Anugerah Rizki Akbari


Marking its 71st anniversary on Friday, the National Police welcomed its new leader, Gen. Tito Karnavian. Unlike the chaotic candidacy of Comr. Gen. Budi Gunawan for the top police position last year, all parties supported without reservation President Joko “Jokowi” Widodo’s choice of Tito as his sole nominee for the post.

With his excellent professional and academic credentials, Tito, formerly the head of the National Counterterrorism Agency (BNPT), enjoyed a smooth process of approval by the House of Representatives, during which he pledged to transform the force into a better organization.

Nevertheless, Tito now faces the same question posed to his predecessors: Will he fulfill his promises?

There is no doubt that corruption is a highly pathogenic virus infecting the police. As an illustration, in 2013 the National Police force was named the most corrupt institution in the country, as were its counterparts in 36 countries, according to a survey by the Global Corruption Barometer. Two years later, the World Justice Project (WJP) found that Indonesia’s absence of corruption in the police was below regional average. In the same year, 38 percent of respondents to a Transparency International Indonesia survey said their interactions with police officer ended in bribe payments.

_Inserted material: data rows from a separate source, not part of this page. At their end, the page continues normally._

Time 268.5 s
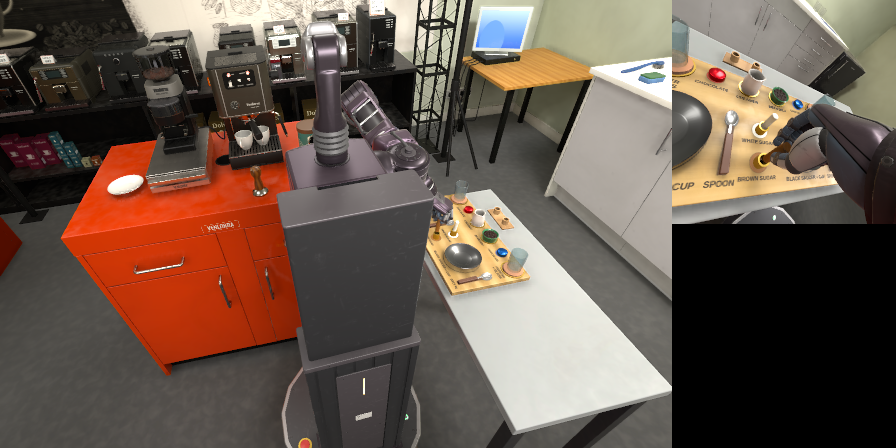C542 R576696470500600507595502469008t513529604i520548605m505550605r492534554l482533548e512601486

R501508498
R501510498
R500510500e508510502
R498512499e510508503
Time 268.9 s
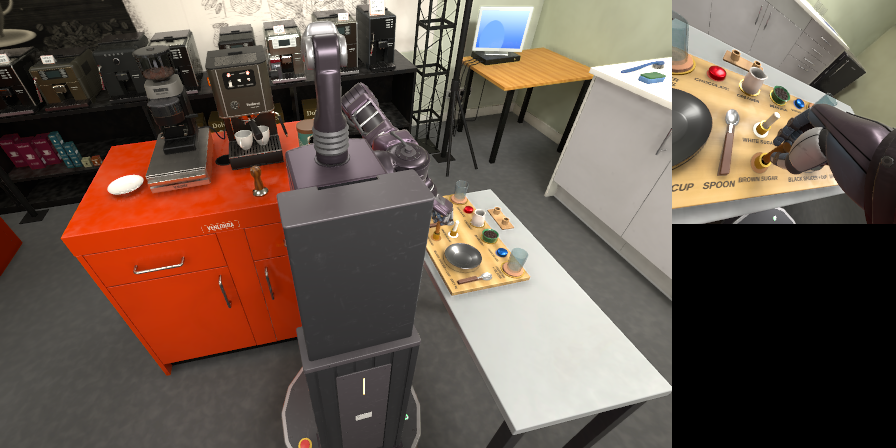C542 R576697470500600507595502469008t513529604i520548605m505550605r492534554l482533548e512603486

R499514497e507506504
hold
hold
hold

The gravity of graft practices involving police officers has been made stark with the arrest of several police generals in recent years. In 2011, former detective chief Susno Duadji was sentenced to three and a half years in prison for accepting a bribe and misusing funds allocated to secure an election in West Java in 2008. Previously, former National Police traffic directorate chief Insp. Gen. Djoko Susilo was handed a 10-year prison term for corruption in the procurement of driving simulators.

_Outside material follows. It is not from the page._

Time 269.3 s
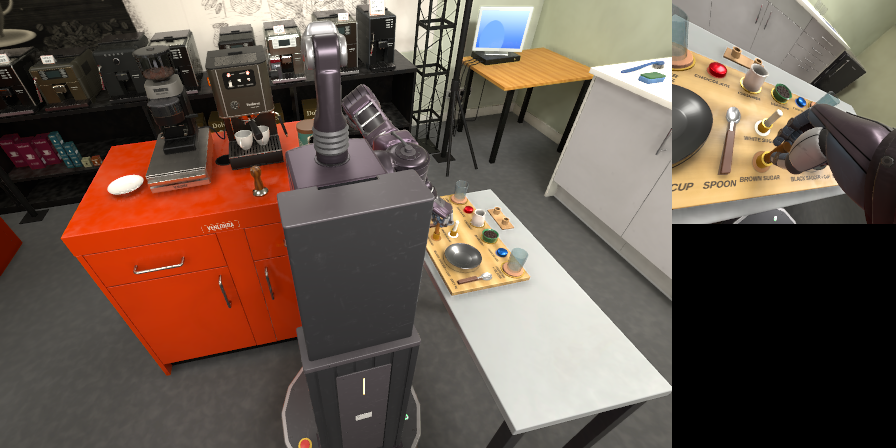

Furthermore, the Corruption Eradication Commission (KPK) named Budi a graft suspect in December 2014, although the case was eventually dropped following a court verdict that found the KPK lacked justification to ensnare Budi, who was then the police chief candidate.

Police corruption in general stems from abuse of power, which can be divided into four categories. First is straightforward corruption, which is a reward in exchange for action or inaction. Taking a bribe falls under this type of corruption. Second is strategic corruption, which involves an active stimulation of crime by police officers in order to extort money or goods.

Third is combative corruption, which is intentionally aimed at strengthening the police cases through unlawful means. This particular form of corruption is predominantly found in drug-related cases where police officers trick potential suspects to illegally build the cases. Lastly, there is the kind of corruption involving distracting justice with the purpose of either seeking revenge or avoiding prosecution.

The police force under Tito needs to address these ingrained problems. To a large extent, police corruption has flourished because of a lack of accountability. For instance, police enjoy very limited oversight in naming a crime suspect. While pretrial appeals can clarify whether such procedures have complied with the standard laid down in internal police regulations, it would be much fairer if the control mechanism were enacted before the police declared someone a suspect.

Allowing the judiciary to verify whether there is enough evidence for the police to launch a criminal investigation would significantly curb opportunities to commit corruption. Hence, this mechanism has to be included in the amendments to the Criminal Procedures Code (KUHAP) and the new police chief must support it.

Aside from cleaning up the institution from corruption, Tito has to evaluate the effectiveness of current policing strategies. In this regard, it is important to understand that the nature of policing is complicated, since it faces contradictory commands, namely to serve people and at the same time to exert power over them. That being said, the measurement of effective policing has to take both sides into account.

First and foremost, protection of suspects’ rights remains a major concern in Indonesian policing practices. The Commission for Missing Persons and Victims of Violence (Kontras) reported that between May 2015 and May 2016 alone 91 cases of torture and other inhumane treatment were found to have been committed by the police.

The WJP also found that Indonesia scored only 0.35 out of 1 in terms of protection of the rights of suspects, including freedom from torture and abusive treatment. This problem will not disappear unless the police leader orders his subordinates to uphold human rights and punishes those who violate this instruction.

Second, in the field of crime control, the issue is two-pronged. To begin with, the police force relies heavily on the mechanisms of criminal law to reduce crime. This is understandable considering its traditional mandate as a law enforcement agency. Nonetheless, the law itself cannot answer every single question regarding crime reduction. There is a growing necessity to involve interdisciplinary interventions to this realm. In the meantime, lack of recorded crime rates in Indonesia makes it difficult for the police to validly acclaim their work. On that account, Tito needs to instruct the police to firmly record crimes over time and make the information easily accessible to the public.

Considering the complex challenges in policing, it is quite intriguing to see what changes Tito can bring to the police. However, one thing is certain: Police reform cannot be delayed.

The writer teaches in the Criminal Law Department of the School of Law at the University of Indonesia in Depok, West Java.